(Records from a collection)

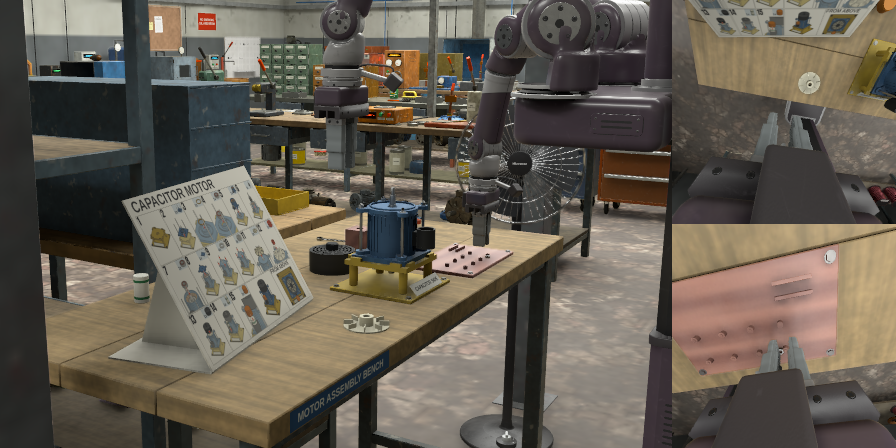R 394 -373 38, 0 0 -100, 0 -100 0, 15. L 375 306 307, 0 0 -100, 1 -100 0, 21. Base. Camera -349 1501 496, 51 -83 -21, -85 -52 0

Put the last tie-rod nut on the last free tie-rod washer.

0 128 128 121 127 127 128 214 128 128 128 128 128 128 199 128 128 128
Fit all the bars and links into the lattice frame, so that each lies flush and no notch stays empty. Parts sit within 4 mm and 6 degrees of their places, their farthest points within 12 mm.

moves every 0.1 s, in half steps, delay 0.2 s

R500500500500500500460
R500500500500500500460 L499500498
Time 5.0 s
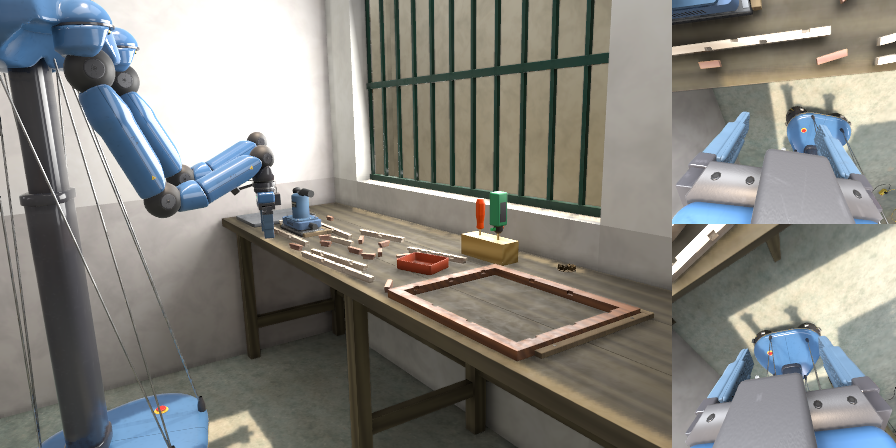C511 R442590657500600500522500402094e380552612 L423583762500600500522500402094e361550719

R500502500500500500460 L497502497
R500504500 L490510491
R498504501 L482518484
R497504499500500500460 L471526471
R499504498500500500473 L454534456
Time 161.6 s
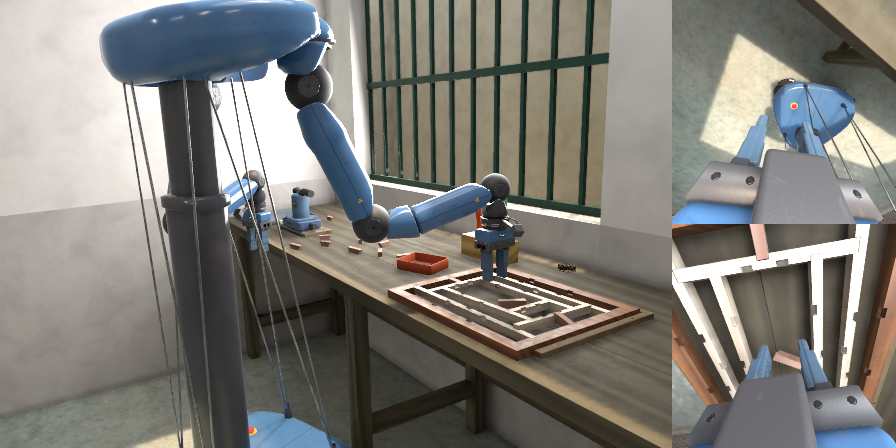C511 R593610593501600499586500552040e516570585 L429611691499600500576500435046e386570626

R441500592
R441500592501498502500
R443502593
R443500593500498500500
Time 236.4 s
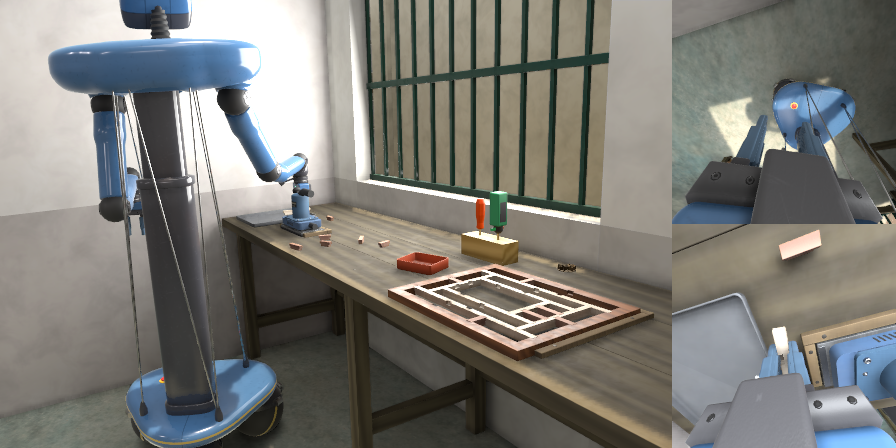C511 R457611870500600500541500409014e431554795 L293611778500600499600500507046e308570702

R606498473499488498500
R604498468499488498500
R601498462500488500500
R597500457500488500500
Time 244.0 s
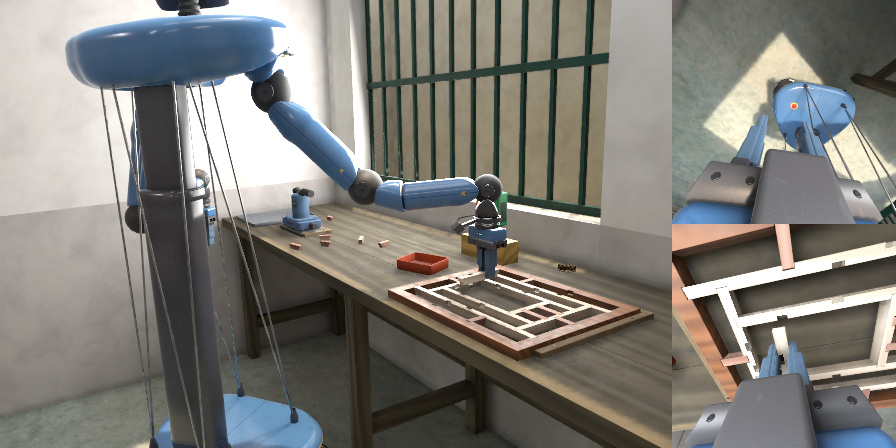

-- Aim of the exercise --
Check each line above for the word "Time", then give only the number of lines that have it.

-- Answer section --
4